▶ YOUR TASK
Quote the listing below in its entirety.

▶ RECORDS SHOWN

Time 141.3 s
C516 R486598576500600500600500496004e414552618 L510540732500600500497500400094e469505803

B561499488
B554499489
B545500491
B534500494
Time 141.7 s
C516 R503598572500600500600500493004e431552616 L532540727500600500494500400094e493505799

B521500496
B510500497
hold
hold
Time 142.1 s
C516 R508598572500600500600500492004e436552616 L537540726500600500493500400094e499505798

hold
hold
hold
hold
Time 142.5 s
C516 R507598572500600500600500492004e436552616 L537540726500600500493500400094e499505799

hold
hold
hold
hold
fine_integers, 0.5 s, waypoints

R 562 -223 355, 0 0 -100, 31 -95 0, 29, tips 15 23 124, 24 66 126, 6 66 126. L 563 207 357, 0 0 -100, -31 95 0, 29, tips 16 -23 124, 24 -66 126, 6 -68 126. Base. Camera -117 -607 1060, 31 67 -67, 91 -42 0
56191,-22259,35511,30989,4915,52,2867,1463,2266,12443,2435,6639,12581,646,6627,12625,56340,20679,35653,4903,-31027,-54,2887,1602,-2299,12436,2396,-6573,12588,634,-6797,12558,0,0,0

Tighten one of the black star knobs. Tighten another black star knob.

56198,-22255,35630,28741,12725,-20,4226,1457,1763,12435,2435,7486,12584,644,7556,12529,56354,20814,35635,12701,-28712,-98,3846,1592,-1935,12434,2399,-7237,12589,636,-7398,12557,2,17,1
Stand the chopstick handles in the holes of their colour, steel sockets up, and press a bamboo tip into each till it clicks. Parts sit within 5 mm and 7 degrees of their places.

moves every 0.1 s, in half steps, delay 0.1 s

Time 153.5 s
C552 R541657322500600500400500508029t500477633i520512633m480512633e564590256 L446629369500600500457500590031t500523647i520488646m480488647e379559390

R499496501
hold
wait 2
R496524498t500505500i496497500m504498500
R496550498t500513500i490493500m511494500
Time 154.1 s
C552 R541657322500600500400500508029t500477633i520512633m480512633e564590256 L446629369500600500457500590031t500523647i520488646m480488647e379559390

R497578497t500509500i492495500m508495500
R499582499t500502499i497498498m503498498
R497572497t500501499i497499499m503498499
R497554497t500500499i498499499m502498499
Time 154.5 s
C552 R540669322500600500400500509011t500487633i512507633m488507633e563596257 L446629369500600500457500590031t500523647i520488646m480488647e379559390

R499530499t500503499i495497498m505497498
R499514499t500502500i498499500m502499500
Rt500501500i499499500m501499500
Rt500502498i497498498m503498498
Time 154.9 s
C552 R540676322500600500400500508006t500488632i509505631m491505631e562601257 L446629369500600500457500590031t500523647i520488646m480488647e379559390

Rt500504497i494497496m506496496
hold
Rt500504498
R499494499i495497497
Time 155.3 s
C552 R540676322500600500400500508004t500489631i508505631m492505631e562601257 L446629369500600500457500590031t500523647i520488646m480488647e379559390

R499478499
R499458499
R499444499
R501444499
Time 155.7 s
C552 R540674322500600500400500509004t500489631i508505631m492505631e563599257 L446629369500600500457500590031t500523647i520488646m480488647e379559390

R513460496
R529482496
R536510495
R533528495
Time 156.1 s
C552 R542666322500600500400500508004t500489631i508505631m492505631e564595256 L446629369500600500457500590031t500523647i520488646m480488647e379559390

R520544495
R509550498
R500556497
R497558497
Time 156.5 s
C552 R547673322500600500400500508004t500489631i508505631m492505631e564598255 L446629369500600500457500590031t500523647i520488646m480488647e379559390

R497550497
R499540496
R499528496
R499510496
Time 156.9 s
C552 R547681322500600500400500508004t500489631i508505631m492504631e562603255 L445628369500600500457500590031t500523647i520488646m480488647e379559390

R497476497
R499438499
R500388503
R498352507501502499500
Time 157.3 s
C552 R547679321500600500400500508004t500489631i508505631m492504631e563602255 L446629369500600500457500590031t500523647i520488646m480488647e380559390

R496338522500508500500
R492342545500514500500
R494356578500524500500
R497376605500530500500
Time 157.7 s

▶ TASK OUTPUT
Time 141.3 s
C516 R486598576500600500600500496004e414552618 L510540732500600500497500400094e469505803

B561499488
B554499489
B545500491
B534500494
Time 141.7 s
C516 R503598572500600500600500493004e431552616 L532540727500600500494500400094e493505799

B521500496
B510500497
hold
hold
Time 142.1 s
C516 R508598572500600500600500492004e436552616 L537540726500600500493500400094e499505798

hold
hold
hold
hold
Time 142.5 s
C516 R507598572500600500600500492004e436552616 L537540726500600500493500400094e499505799

hold
hold
hold
hold
fine_integers, 0.5 s, waypoints

R 562 -223 355, 0 0 -100, 31 -95 0, 29, tips 15 23 124, 24 66 126, 6 66 126. L 563 207 357, 0 0 -100, -31 95 0, 29, tips 16 -23 124, 24 -66 126, 6 -68 126. Base. Camera -117 -607 1060, 31 67 -67, 91 -42 0
56191,-22259,35511,30989,4915,52,2867,1463,2266,12443,2435,6639,12581,646,6627,12625,56340,20679,35653,4903,-31027,-54,2887,1602,-2299,12436,2396,-6573,12588,634,-6797,12558,0,0,0

Tighten one of the black star knobs. Tighten another black star knob.

56198,-22255,35630,28741,12725,-20,4226,1457,1763,12435,2435,7486,12584,644,7556,12529,56354,20814,35635,12701,-28712,-98,3846,1592,-1935,12434,2399,-7237,12589,636,-7398,12557,2,17,1
Stand the chopstick handles in the holes of their colour, steel sockets up, and press a bamboo tip into each till it clicks. Parts sit within 5 mm and 7 degrees of their places.

moves every 0.1 s, in half steps, delay 0.1 s

Time 153.5 s
C552 R541657322500600500400500508029t500477633i520512633m480512633e564590256 L446629369500600500457500590031t500523647i520488646m480488647e379559390

R499496501
hold
wait 2
R496524498t500505500i496497500m504498500
R496550498t500513500i490493500m511494500
Time 154.1 s
C552 R541657322500600500400500508029t500477633i520512633m480512633e564590256 L446629369500600500457500590031t500523647i520488646m480488647e379559390

R497578497t500509500i492495500m508495500
R499582499t500502499i497498498m503498498
R497572497t500501499i497499499m503498499
R497554497t500500499i498499499m502498499
Time 154.5 s
C552 R540669322500600500400500509011t500487633i512507633m488507633e563596257 L446629369500600500457500590031t500523647i520488646m480488647e379559390

R499530499t500503499i495497498m505497498
R499514499t500502500i498499500m502499500
Rt500501500i499499500m501499500
Rt500502498i497498498m503498498
Time 154.9 s
C552 R540676322500600500400500508006t500488632i509505631m491505631e562601257 L446629369500600500457500590031t500523647i520488646m480488647e379559390

Rt500504497i494497496m506496496
hold
Rt500504498
R499494499i495497497
Time 155.3 s
C552 R540676322500600500400500508004t500489631i508505631m492505631e562601257 L446629369500600500457500590031t500523647i520488646m480488647e379559390

R499478499
R499458499
R499444499
R501444499
Time 155.7 s
C552 R540674322500600500400500509004t500489631i508505631m492505631e563599257 L446629369500600500457500590031t500523647i520488646m480488647e379559390

R513460496
R529482496
R536510495
R533528495
Time 156.1 s
C552 R542666322500600500400500508004t500489631i508505631m492505631e564595256 L446629369500600500457500590031t500523647i520488646m480488647e379559390

R520544495
R509550498
R500556497
R497558497
Time 156.5 s
C552 R547673322500600500400500508004t500489631i508505631m492505631e564598255 L446629369500600500457500590031t500523647i520488646m480488647e379559390

R497550497
R499540496
R499528496
R499510496
Time 156.9 s
C552 R547681322500600500400500508004t500489631i508505631m492504631e562603255 L445628369500600500457500590031t500523647i520488646m480488647e379559390

R497476497
R499438499
R500388503
R498352507501502499500
Time 157.3 s
C552 R547679321500600500400500508004t500489631i508505631m492504631e563602255 L446629369500600500457500590031t500523647i520488646m480488647e380559390

R496338522500508500500
R492342545500514500500
R494356578500524500500
R497376605500530500500
Time 157.7 s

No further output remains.